Dr. Ben Ho’s piece in Tuesday’s New York Times entitled “The Conservative Case for Solar Subsidies” is certain to raise a few eyebrows amongst the conservative crowd. But Ho asks a valid question that I’m not sure conservatives have seen fit to fully address in the last few years: What, precisely, should free market denizens hold true about energy policy?
The facile response–that there should simply be no government role–doesn’t quite work here. To be fair, few conservatives suggest such a thing. Ho points out that when there are negative externalities to the production of a good or service the economically efficient policy response requires a tax, and our carbon‐based fuels emit a variety of pollutants when burned. This holds true regardless of one’s opinion about the verities of carbon emissions and climate change: Smog–which results mainly from automobile emissions–remains a key contributor to myriad health problems in the United States, and particulate matter resulting from coal burning bedevils asthmatics.

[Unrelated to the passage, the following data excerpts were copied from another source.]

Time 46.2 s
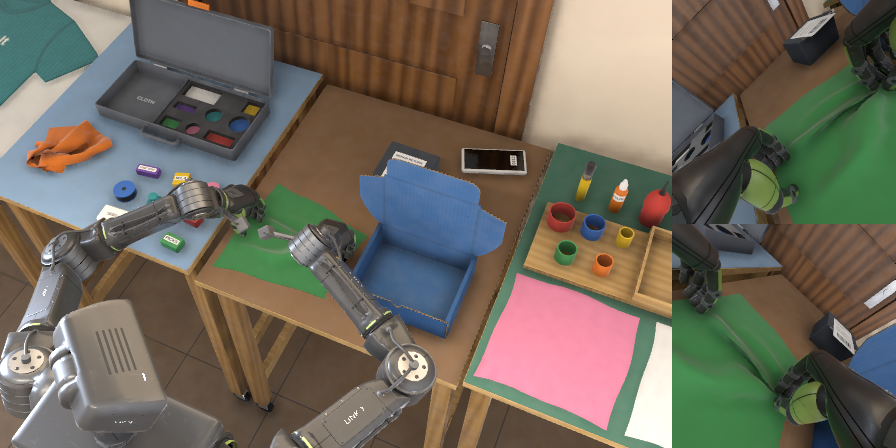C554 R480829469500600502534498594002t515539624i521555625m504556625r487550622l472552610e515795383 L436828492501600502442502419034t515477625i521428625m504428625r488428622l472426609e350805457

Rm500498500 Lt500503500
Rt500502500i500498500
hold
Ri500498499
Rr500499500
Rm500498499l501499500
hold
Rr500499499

But the libertarian solution is not quite as simple as imposing a tax that covers the socialized pollution costs of burning fossil fuels. We have a nationwide energy grid, one that the federal government played an integral role in conceiving and constructing. Without eminent domain, such a thing would have been all but impossible. The federal government’s regulatory apparatus also has an integral role in regulating power providers, and since the provision of power is a natural monopoly, it’s hard to conceive of an alternative, at least for the moment.